EAGAN, Minn. – Shouts of excitement erupted as soon as the doors opened.

Covering long conference tables were individual sets of brand-new football equipment: shoulder pads, matte-black helmets and orange Nike boxes filled with shiny cleats.

Decals bore the team's logo, a white duck wearing a forest-green cap and scarf. And leaning against each set of shoulder pads were placards, each featuring the name of a youth football player.

One young man worked to pull a helmet down over his hair, knocking his glasses off-kilter in the process.

Vikings defensive end Stephen Weatherly, laughed, knelt down and peered in through the black facemask.

"It's supposed to be snug," he said, tapping the smiling boy's helmet and giving him a fist bump.

The surprise was part of a special evening at Twin Cities Orthopedics Performance Center hosted by Weatherly, who partnered with InSports Foundation to award his first annual youth scholarship to the Inner City Ducks, a football team of Minneapolis youngsters ages 8-12.

Vikings DE Stephen Weatherly and InSports Foundation awarded his first annual youth scholarship to the Inner City Ducks, a 12-and-under football team.

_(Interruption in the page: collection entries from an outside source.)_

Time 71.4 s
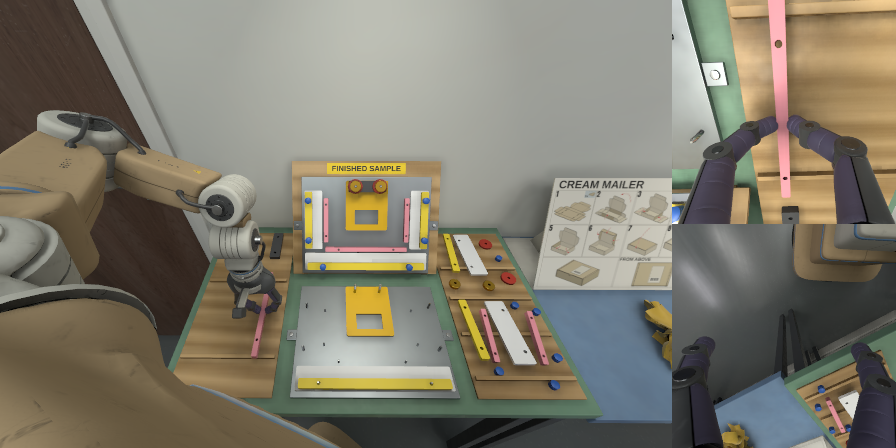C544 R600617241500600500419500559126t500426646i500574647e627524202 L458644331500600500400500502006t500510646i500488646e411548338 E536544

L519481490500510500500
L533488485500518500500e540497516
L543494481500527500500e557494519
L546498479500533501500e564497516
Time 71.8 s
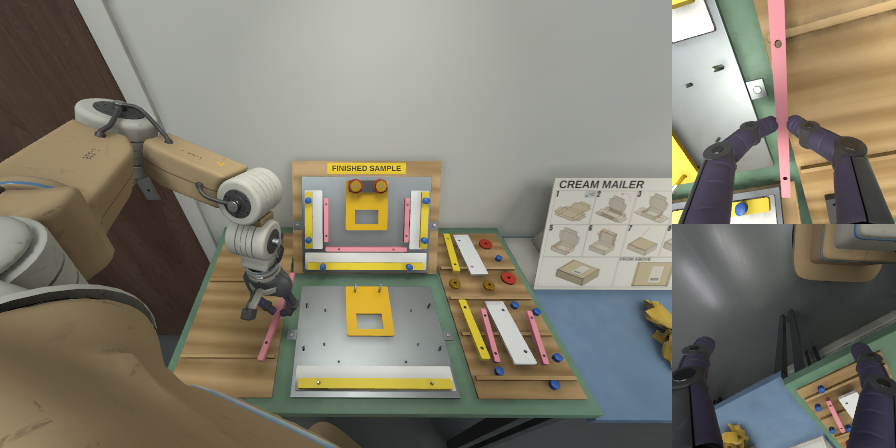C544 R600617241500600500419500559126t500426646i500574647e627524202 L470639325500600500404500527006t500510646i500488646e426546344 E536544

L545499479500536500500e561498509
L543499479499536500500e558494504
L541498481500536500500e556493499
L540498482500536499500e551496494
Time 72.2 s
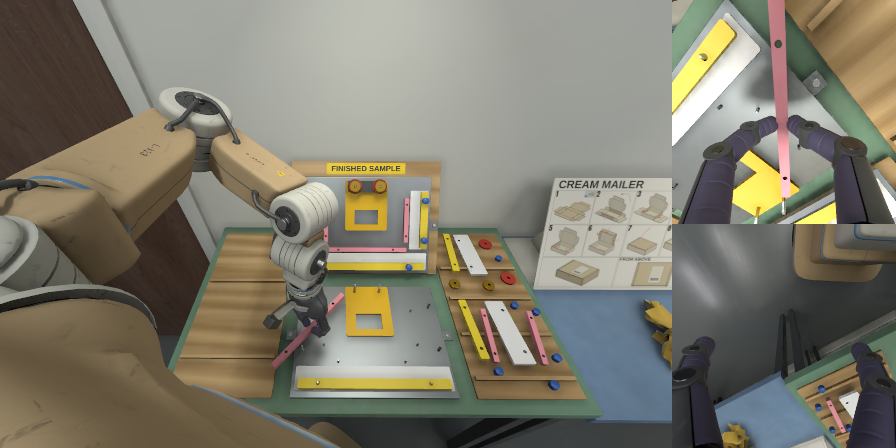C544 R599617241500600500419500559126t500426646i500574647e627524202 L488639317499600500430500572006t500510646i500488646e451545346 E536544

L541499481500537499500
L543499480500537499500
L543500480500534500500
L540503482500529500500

Weatherly explained that Twin Cities youth teams could apply for the scholarship, and the Ducks were among that group. The team fit a number of criteria that Weatherly hoped to find, and he especially appreciated the Inner City Ducks' focus on mentorship as well as their connection to Big Brothers, Big Sisters.

Ducks Head Coach Shakeel Nelson shared that his own involvement in Big Brothers, Big Sisters impacted him so significantly that he now is passionate about making a similar difference in the lives of young people.

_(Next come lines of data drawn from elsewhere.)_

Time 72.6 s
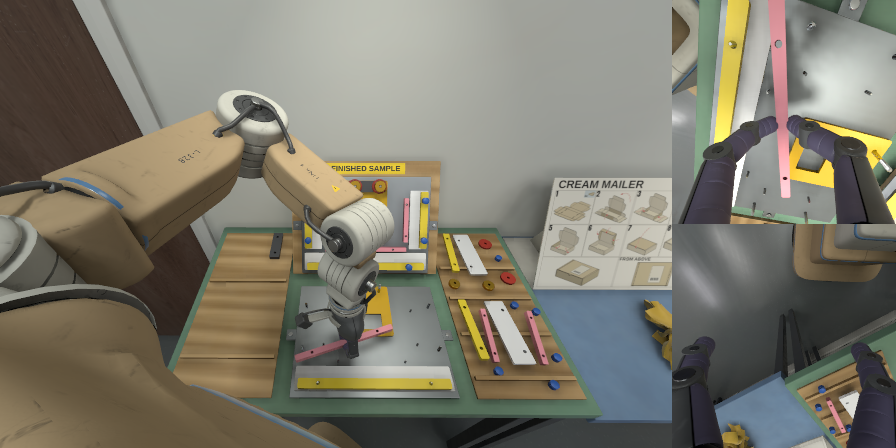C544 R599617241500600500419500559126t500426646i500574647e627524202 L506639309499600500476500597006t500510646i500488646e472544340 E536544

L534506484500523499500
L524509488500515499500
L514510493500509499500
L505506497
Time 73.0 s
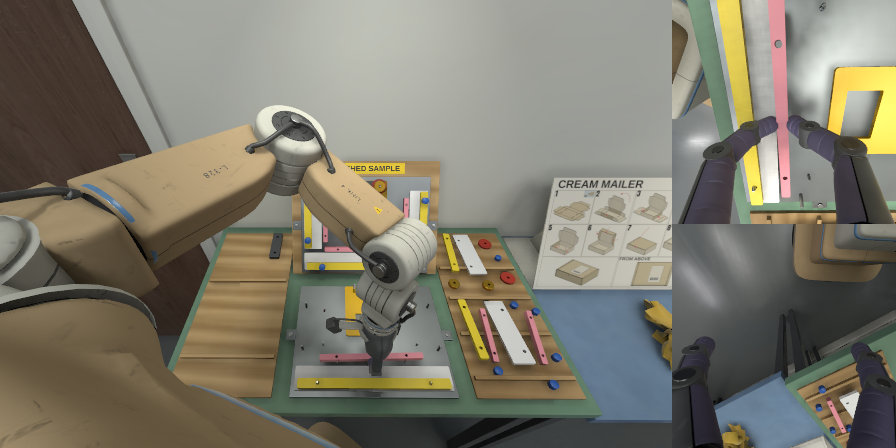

Nelson grew up without the involvement of a father in his life. He was first enrolled in Big Brothers, Big Sisters at 9 years old by his mother and was paired with his "Big Brother," Don McPherson.

Sixteen years later, the two remain incredibly close.

"It's been great having a mentor who could guide me in the right direction," Nelson said of McPherson, who also is involved with the youth team. "That's what I want to do for the kids – just on a larger scale. It was 1-on-1 with me and him; I plan to have 150 kids by next year to mentor and guide in the right direction."

Nelson explained that many of the Ducks are underprivileged and have faced various obstacles throughout their young lives.

He emphasized the significance of Weatherly's gesture to support the team.

"When the door first opened, you heard their reaction. They're going to remember this for a lifetime," Nelson said. "And that's what I want to do – give them lifetime experiences, give them things that they [might not experience otherwise].

"It's great for them to have a football team … where they can come and confide in the males here, the role models we have here, and show them that there's more than just football," he added. "There are people here who actually care about you, know about you and want to contribute to what you have going on."


Weatherly, who has been active in the Twin Cities community since being drafted in 2016, feels strongly about making a difference.

"Minneapolis has been an amazing second home," Weatherly said. "I just love giving back to a place that's done so much for me and my career so far."

Earlier in the evening, the defensive end spent time playing catch with the team in the Indoor Practice Facility. He then gave the boys a tour of the facility and conducted a brief Q&A in the team meeting room. The highlight for all, however, was the surprise donation.

Weatherly smiled as he interacted with the boys while they tried on new football equipment and talked excitedly with one another.

"Just the fact that they get a lot of things that, myself personally growing up, I knew it was sometimes a struggle for my mom to put together the money to pay for the park fees, the equipment fees, the travel fees and stuff like that for me to participate in football," Weatherly said. "So for me to take a handful of those things off of these kids' plates, off of their parents' plates, that just means everything."